BANTEN, TitikNOL - TNI AL melalui Pusat Hidrografi dan Oseanografi (Pushidros), merilis hasil investigasi terkait pipa gas bocor di Perairan Bojonegara, Kabupaten Serang, Banten, beberapa waktu yang lalu.
Tim menemukan pipa gas dalam keadaan patah diduga akibat terkena jangkar kapal.
Setelah kejadian, pihak China National Offshore Oil Corporation (CNOOC) selaku pemilik pipa gas bawah laut saat itu meminta bantuan TNI AL untuk menginvestigasi kebocoran pipa gas.
Tim Pushidros kemudian diturunkan untuk meneliti penyebab bocornya pipa gas tersebut.
"Alhamdulillah Pushidros sekarang sudah mampu untuk memberikan jawaban tentang situasi bawah air pasca terjadi patahnya pipa gas bawah laut," kata Kepala Pushidros Laksamana Muda TNI Harjo Susmoro, kepada wartawan saat menggelar konfrensi pers di Horison Forbis Hotel Serang, Jumat (20/7/2018).
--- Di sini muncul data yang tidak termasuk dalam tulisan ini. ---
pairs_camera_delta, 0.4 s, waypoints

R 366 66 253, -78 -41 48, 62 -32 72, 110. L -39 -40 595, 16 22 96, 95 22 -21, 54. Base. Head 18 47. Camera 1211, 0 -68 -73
Harjo mengungkapkan, investigasi bawah laut yang memakan waktu sekitar satu minggu tersebut, tim menemukan pipa dalam keadaan patah dan terdapat goresan akibat benda tajam yang diduga jangkar kapal.
Selain itu, ada juga bekas garukan tanah selebar 4 meter dan kedalaman 2 meter.
"Diduga adanya benda keras yang membuat pipa itu patah. Indikasi benda keras kalau ada garukan di tanah selebar 4 meter kedalaman 2 meter kemungkinan yang paling ada adalah di laut yaitu besi, logam yang jatuh dan diperkirakan itu adalah jangkar," jelasnya.
Menurutnya, hasil itu didapat salah satunya dengan menggunakan metode side scan sonar yang mampu mendeteksi di kedalaman dasar laut.
Pipa gas yang awalnya ditanam di bawah laut itu didapati bengkok akibat tekanan gas saat pipa tersebut patah akibat terkena benda diduga jangkar.
Adapun dugaan terkena jangkar kapal itu dilihat dari bekas goresan yang mengenai pipa gas. Selain itu, benda keras di bawah laut dipastikan hanya jangkar kapal yang bisa merobek pipa gas karena beban jangkar mencapai 6 ton.
Lebih lanjut Harjo mengungkapkan, sesuai peraturan Internasional, seharusnya di wilayah yang terdapat instalasi listrik atau pipa di bawah laut tidak boleh ada aktivitas kapal sejauh 1.750 meter. Apabila terdapat aktivitas, sudah barang tentu ada pelanggaran.
"Jadi dalam UNCLOS 82, itu aturan internasional itu disebutkan bahwa apabila ada instalasi bawah air di situ pemerintah akan menentukan daerah terlarang sejauh 1750 meter dari kanan kiri tidak boleh ada kegiatan labuh jangkar ataupun kegiatan bawah air di situ," terang dia.
"Kalau seandainya ada didapati kapal melaksanakan kegiatan itu ada atau tidak ada kerusakan itu sudah pelanggaran," sebutnya.
Untuk hasil investigasi tim Puhidros, selanjutnya akan diserahkan ke pihak kepolisian sebagai bahan penyelidikan. Penyerahan hasil dilakukan dalam waktu dekat.
"Secepatnya hasil investigas akan kita serahkan ke Polair untuk bahan penyelidikan," tukasnya. (Ardi/TN1).